このように、日本の解雇に対する規制が厳しい中、クライアントと派遣会社の双方がwinwinになれるビジネスモデルとして出来上ったのが、顧客常駐型技術者派遣です。
4.ITエンジニアの相場(単価)はいくらくらいか?
ITエンジニアの相場というのは、クライアント先の企業から頂いている単価のことです。ITエンジニアが会社から直接頂いている給与のことではありません。金額については、お客さんや上司から聞き出しましたが、あくまで個人的な経験です。どの程度信ぴょう性があるかはわかりません。
ITキャリアオンライン様のページで興味深いデータがあったので、引用します。
客先に常駐して仕事を行うITエンジニアの場合、派遣先の企業から人月単価という形で代金が支払われます。
ある大手システム開発会社が設定している人月単価は下記のとおりです。
システムエンジニア(SE):800,000円
ネットワーク技術者:800,000円
システム運用管理者:700,000円
プログラマー(PG):600,000円
ヘルプデスク:480,000円
オペレーター:450,000円
Web監視担当者:650,000円これが、中小のシステム開発会社だと足元を見られるせいか、かなり金額が抑えられます。
クライアント先にとって、この金額が高いか安いかは、先ほどのこれまでのコストの議論を参考しにして下さい。

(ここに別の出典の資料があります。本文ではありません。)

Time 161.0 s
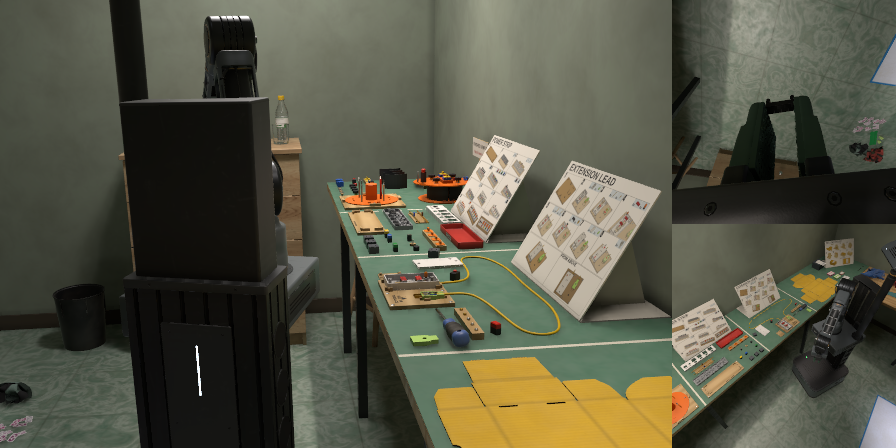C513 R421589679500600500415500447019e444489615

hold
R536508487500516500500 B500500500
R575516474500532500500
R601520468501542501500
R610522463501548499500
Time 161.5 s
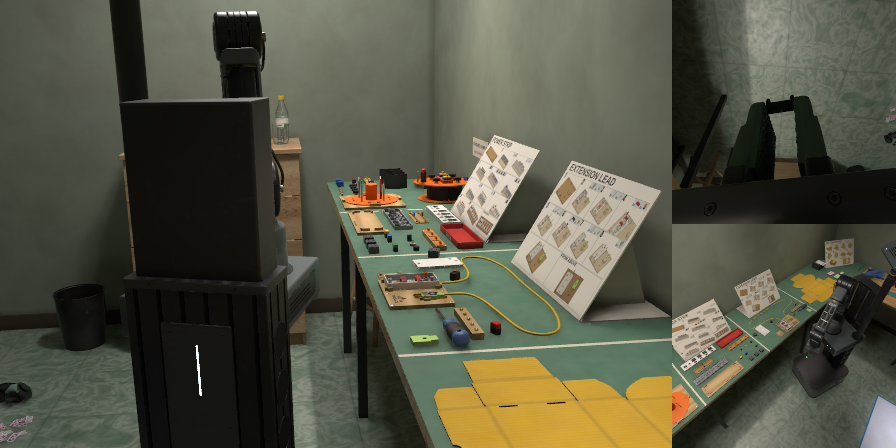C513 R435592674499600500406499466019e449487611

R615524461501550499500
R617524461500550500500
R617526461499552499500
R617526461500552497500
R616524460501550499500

少なくとも、クライアント先にとって、時給3000円を払って、現場の作業をさせるのなら、いっそのことルーチンな部分は派遣さんに任せて、自社の社員にはもっと高度で創造的な仕事をさせよう、というロジックです。
5.まとめ
さて、ここまで読んで頂きありがとうございます。近年、技術は売り手市場だと言われていますが、技術が売り手市場なのは、技術者を採用して、現場に派遣して、利ざやを稼ぎたい企業がいるということです。